Restart/Recovery Processing

Restart/recovery occurs if a cluster nucleus fails. Restart/recovery uses the Work data sets/files of all nuclei to recover the database. The Work data sets/files are dynamically allocated from the data set names recorded in the PPT. Adabas Parallel Services version supports offline and online recovery.

This document covers the following topics:

Offline Recovery (Session Autorestart)

  • If a cluster nucleus session terminates abnormally, start one of the cluster nuclei to perform the autorestart.

  • If a noncluster nucleus session terminates abnormally, restart the noncluster nucleus to perform the autorestart.

Offline recovery occurs if all active cluster nuclei in an Adabas Parallel Services cluster fail. Offline recovery relies only on information from the physical database and the Work data sets/files of each cluster nucleus. All information in the global cache and lock areas is lost.

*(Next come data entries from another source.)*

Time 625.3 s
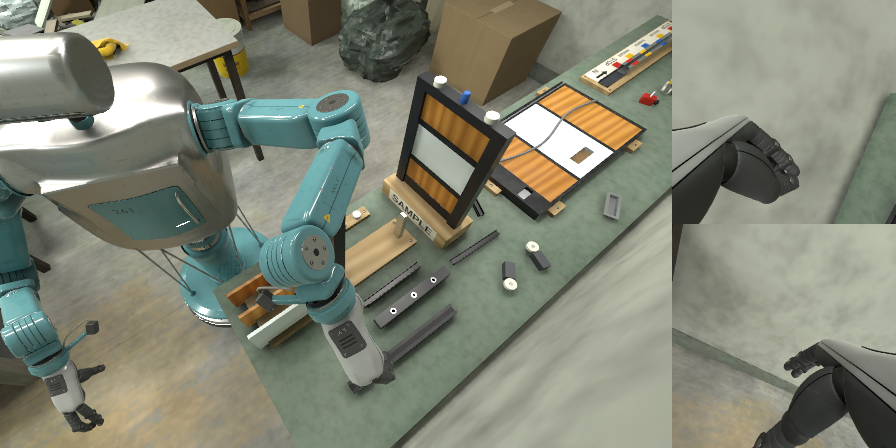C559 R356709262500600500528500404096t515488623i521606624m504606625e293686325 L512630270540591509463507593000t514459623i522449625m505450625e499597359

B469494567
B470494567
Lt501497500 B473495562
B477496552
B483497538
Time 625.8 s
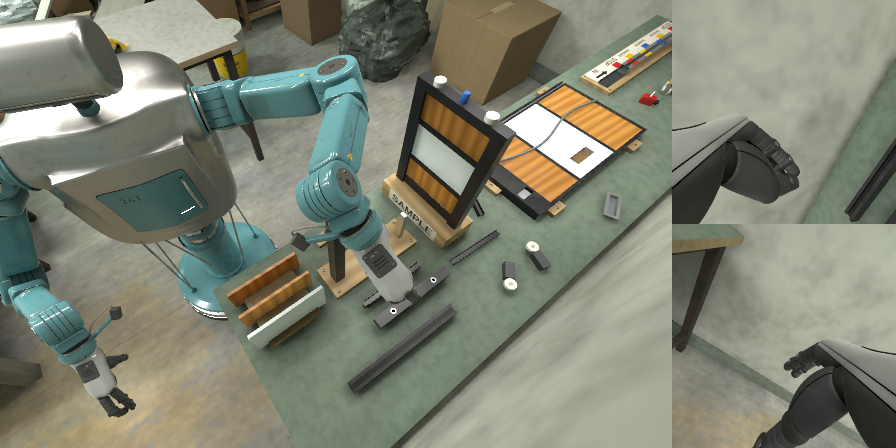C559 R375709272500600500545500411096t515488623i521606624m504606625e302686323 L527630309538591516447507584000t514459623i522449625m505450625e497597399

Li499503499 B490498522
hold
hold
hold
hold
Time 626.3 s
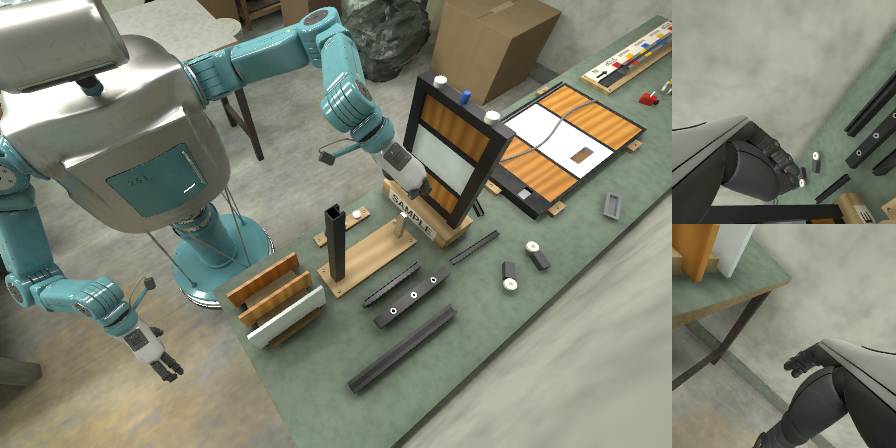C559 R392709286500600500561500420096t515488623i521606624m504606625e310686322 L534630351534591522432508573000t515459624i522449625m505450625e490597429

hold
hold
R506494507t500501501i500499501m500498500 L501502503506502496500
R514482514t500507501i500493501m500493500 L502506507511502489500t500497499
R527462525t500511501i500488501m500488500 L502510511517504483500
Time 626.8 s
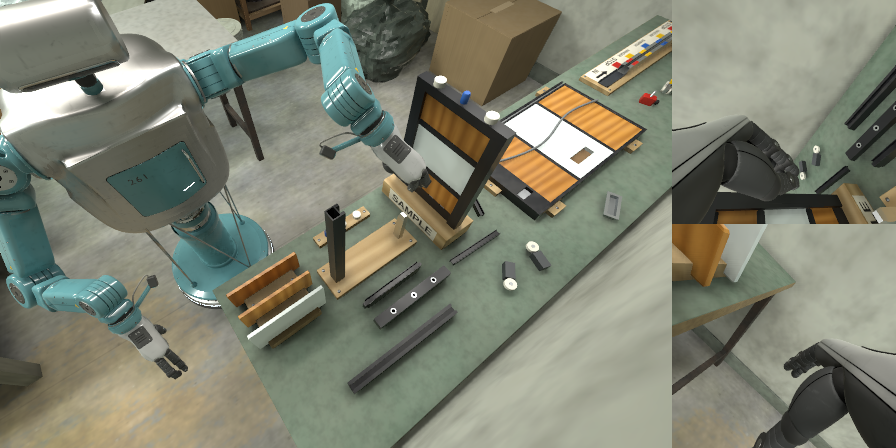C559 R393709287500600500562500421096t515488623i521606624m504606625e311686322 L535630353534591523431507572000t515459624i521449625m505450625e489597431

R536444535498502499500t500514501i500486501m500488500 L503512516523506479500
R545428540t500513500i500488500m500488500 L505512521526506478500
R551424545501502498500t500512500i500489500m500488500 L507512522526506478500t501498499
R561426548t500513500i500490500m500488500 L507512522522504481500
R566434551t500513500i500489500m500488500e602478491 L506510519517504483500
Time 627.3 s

The first cluster nucleus to restart repairs any physical inconsistencies in the database and backs out all incomplete commands and transactions. The restarted nucleus obtains recovery information from blocks in the common database and from the Work data sets/files of all the failed nuclei.

The restarting nucleus retrieves the Work data set/file names from the PPT block for each terminated nucleus and opens these data sets/files using dynamic allocation. From that point, normal recovery processing occurs:

  • the breakpoint on each Work data set/file is found;

  • backward and forward repair is performed; and

  • autobackout is performed.

While reading through the Work data sets/files, the restarting nucleus on the fly merges the protection records by their timestamps into chronological sequence.

Online Recovery

When one or more cluster nuclei have failed while one or more other nuclei in the same cluster remain active, online recovery processing is performed by collaboration of all surviving nuclei.

All surviving cluster nuclei quiesce their operations and reinitialize their working storage. Command processing is quiesced and the internal status variables, tables, and pools are repaired.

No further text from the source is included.